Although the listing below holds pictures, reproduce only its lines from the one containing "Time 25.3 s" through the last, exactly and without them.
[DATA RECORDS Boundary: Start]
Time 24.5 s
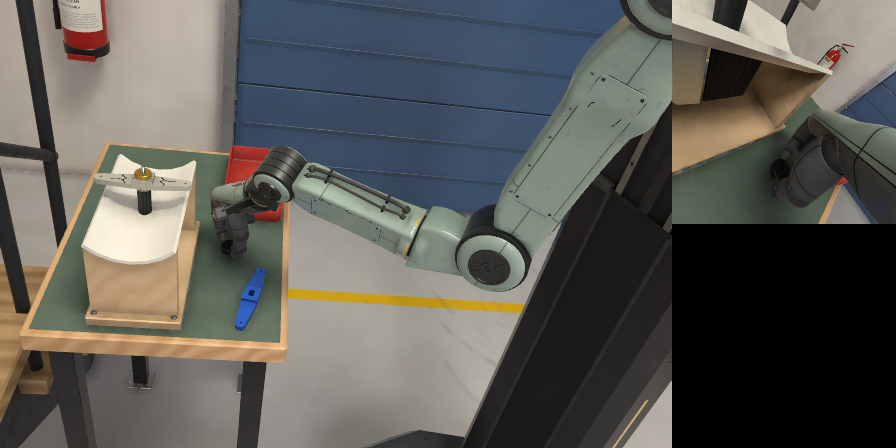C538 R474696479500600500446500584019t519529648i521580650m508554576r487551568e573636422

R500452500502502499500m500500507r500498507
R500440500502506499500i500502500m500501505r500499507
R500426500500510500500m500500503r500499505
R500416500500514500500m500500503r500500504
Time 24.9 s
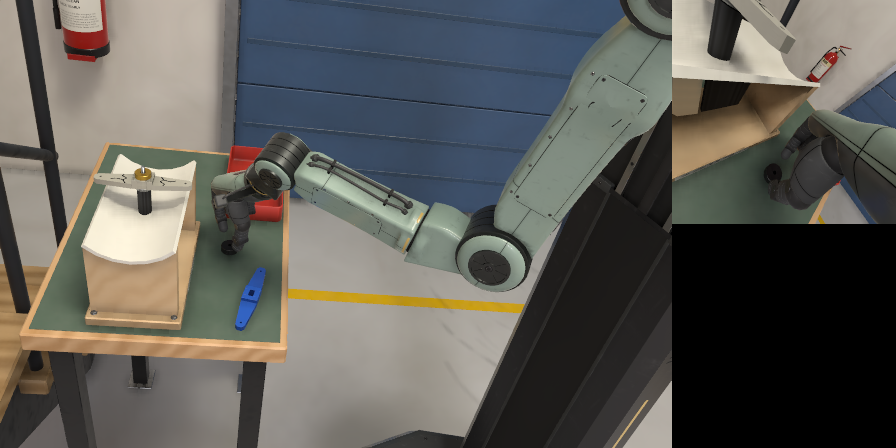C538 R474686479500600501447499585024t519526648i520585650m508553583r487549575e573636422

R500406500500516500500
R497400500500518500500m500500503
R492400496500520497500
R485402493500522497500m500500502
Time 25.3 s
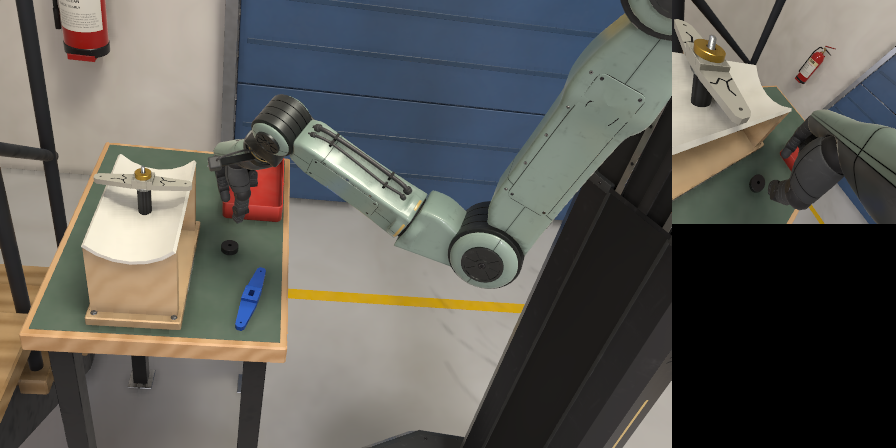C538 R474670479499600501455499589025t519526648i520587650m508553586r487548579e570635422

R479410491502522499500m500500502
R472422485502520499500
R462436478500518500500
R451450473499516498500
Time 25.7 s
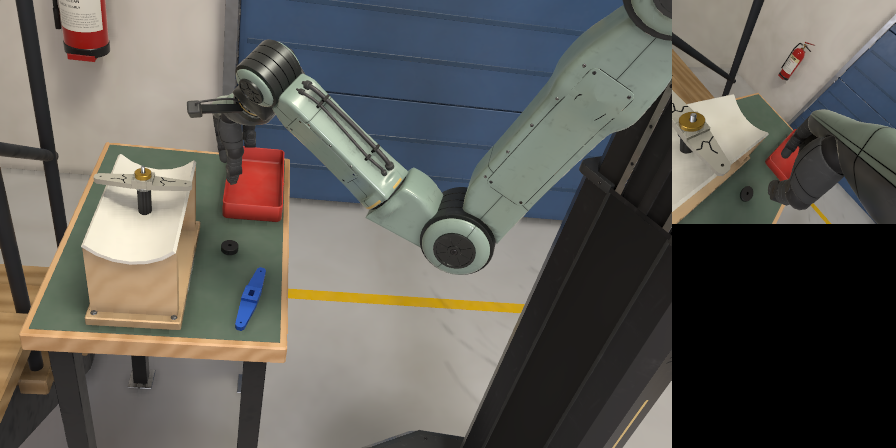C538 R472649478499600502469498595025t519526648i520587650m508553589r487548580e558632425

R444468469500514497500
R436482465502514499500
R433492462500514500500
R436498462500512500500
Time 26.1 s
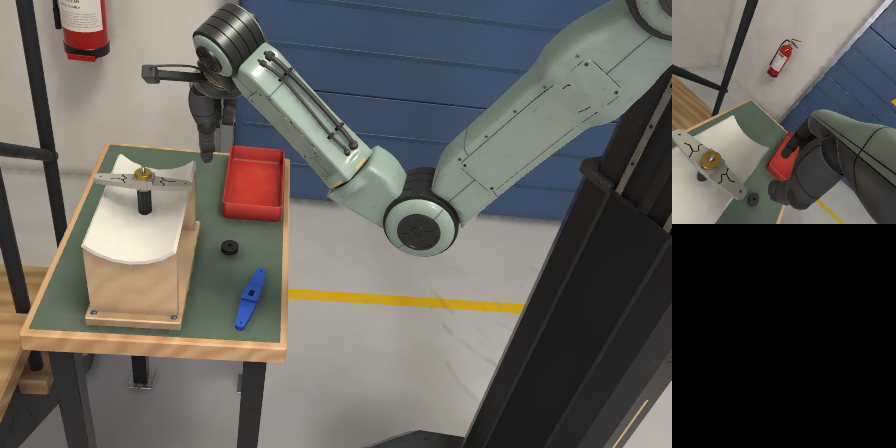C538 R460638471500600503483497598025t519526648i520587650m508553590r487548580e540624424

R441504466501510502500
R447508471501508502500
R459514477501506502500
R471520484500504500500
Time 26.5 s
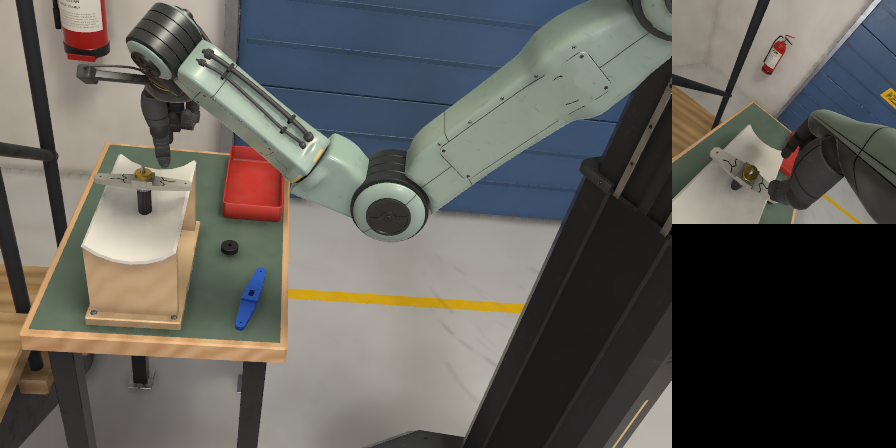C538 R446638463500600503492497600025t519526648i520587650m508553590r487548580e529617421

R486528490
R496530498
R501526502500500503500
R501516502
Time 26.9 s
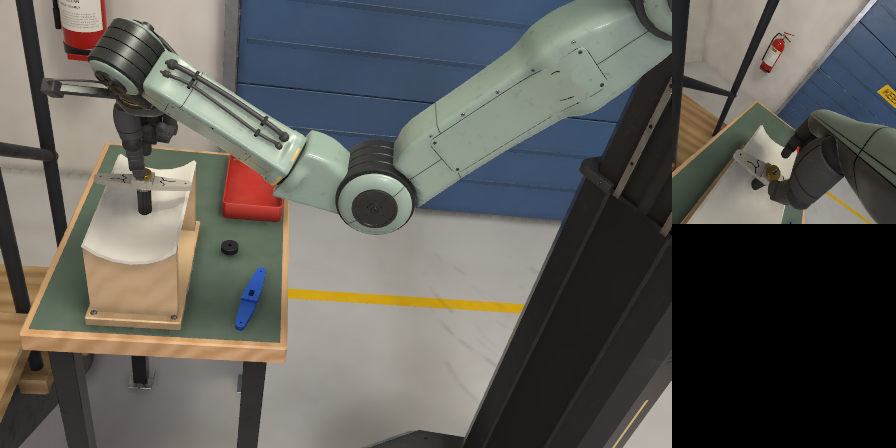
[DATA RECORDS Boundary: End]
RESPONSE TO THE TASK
Time 25.3 s
C538 R474670479499600501455499589025t519526648i520587650m508553586r487548579e570635422

R479410491502522499500m500500502
R472422485502520499500
R462436478500518500500
R451450473499516498500
Time 25.7 s
C538 R472649478499600502469498595025t519526648i520587650m508553589r487548580e558632425

R444468469500514497500
R436482465502514499500
R433492462500514500500
R436498462500512500500
Time 26.1 s
C538 R460638471500600503483497598025t519526648i520587650m508553590r487548580e540624424

R441504466501510502500
R447508471501508502500
R459514477501506502500
R471520484500504500500
Time 26.5 s
C538 R446638463500600503492497600025t519526648i520587650m508553590r487548580e529617421

R486528490
R496530498
R501526502500500503500
R501516502
Time 26.9 s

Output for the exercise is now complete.